After reading American Psycho, I read everything else by Easton Ellis that I could get my hands on. The Rules of Attraction was probably my favourite of the others. It's like AP for the younger set and even features Patrick Bateman's younger brother Sean, along with all his buddies at a "New England liberal arts college" (similar to the one Easton Ellis himself attended). Rules, like AP, is written as a long stream of consciousness that flicks between the central characters almost at random, and even starts halfway through the monologue of these characters.

Like Patrick Bateman, the characters in Rules are all thoroughly bored by their very existence and try to take off some of the edge of their nihilism by getting wasted and stoned and attending "dressed to get screwed parties." They hurt and date rape and betray and use one another.
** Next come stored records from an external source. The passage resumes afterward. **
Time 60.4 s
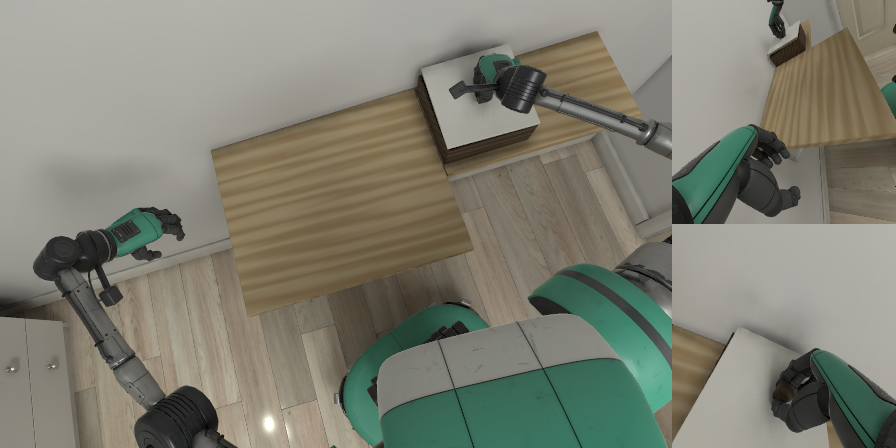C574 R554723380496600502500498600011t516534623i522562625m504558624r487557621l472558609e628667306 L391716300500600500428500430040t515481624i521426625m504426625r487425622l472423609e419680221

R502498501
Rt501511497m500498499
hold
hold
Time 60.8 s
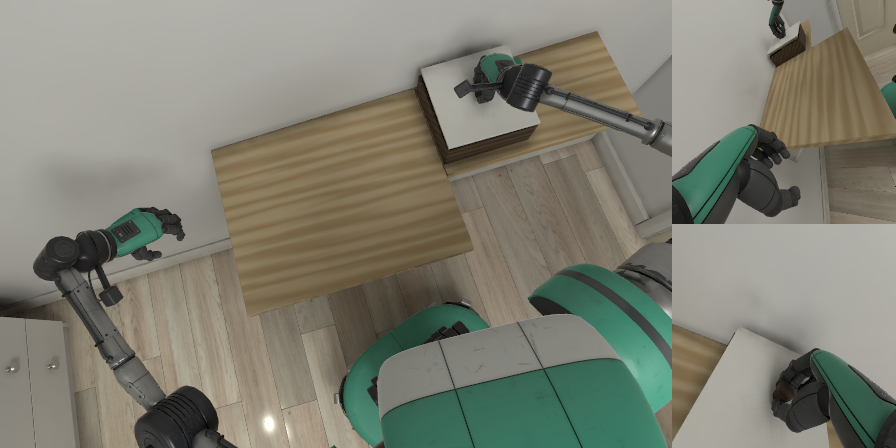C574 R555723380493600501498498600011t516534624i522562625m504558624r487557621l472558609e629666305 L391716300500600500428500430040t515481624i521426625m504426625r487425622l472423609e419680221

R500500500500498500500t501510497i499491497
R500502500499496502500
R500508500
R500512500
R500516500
They switch partners more often than underwear. None of them is particularly likeable - Lauren is some sort of female protagonist (as far as there is one) but has no particular problem with cheating on her boyfriend (who is travelling in Europe) with a different guy each week, although agonises extensively afterwards; unbeknownst to her, Victor, The Boyfriend, is hardly being loyal on his travels and he doesn't even have the heart to feel guilty. Rich, spoiled brats, drug-dealers, virgins, cheaters, liars, heartless bastards, suicides - this book sure does have it all.

I remember when the film of Rules came out: half of my friends didn't want to go and see it because they were convinced that they would be disturbed by it (not least because Monsieur E and I had warned them that yes, there may well be some rape and some not-so-sympathetic characters and some drugs. I'm probably not the best judge of disturbing films, given that I sat, unmoved, through A History of Violence, the graphic nature of its content passing me right by, which I guess proves the point of that film - that we are so accustomed to violence that nothing can shock us any more; not even Aragorn blowing someone's brains out - literally.

The film was pretty good - not as good an adaptation as that of AP but then it's not as good a book. I guess my main problem was that Sean Bateman, the cold, cruel cynic at the centre of this twisted microcosm, is played by Dawson Leery and so I could never take him seriously as the vicious bastard who tells Lauren, "I only had sex with her because I'm in love with you" or cuttingly puts down bisexual Paul (who is in "love" with him) with the line, "No one ever ever knows anyone. You're not ever gonna know me. You will never know me," although he is not to know that this will come back to haunt him later on in the film (and the book) when his own impassive words are turned against him to achieve great pathos in a film otherwise filled with ambivalence.

Nothing much really happens - it is all just a series of monologues describing events that aren't really part of any real-world timeline, through the points of view of the various characters, names and brands dropped liberally into the dialogue. The book ends, as it began - mid-sentence and with the characters continuing to make the same mistakes, never learning anything, still having the same old arguments. None of them realises that hurting other people doesn't make them feel any better about their own empty lives. None of them become more sympathetic, although by the end, there is some feeling that we at least know them a little better and can understand why they are all so fucked up, in their own ways.

Easton Ellis never tries to justify their actions in the same way he doesn't justify Patrick Bateman's in AP, other than to say - J'accuse! Society did it! Patrick himself says, "Hey! I'm a child of divorce; give me a break!" but in a knowing way, realising that this is no excuse or, at least, it is a now well-worn excuse - an easy get-out clause. Given how autobiographical Rules is supposed to be, perhaps this is entirely sensible. Both books, though, are too darkly comic and satirical to be very bleak and that is why they work so well.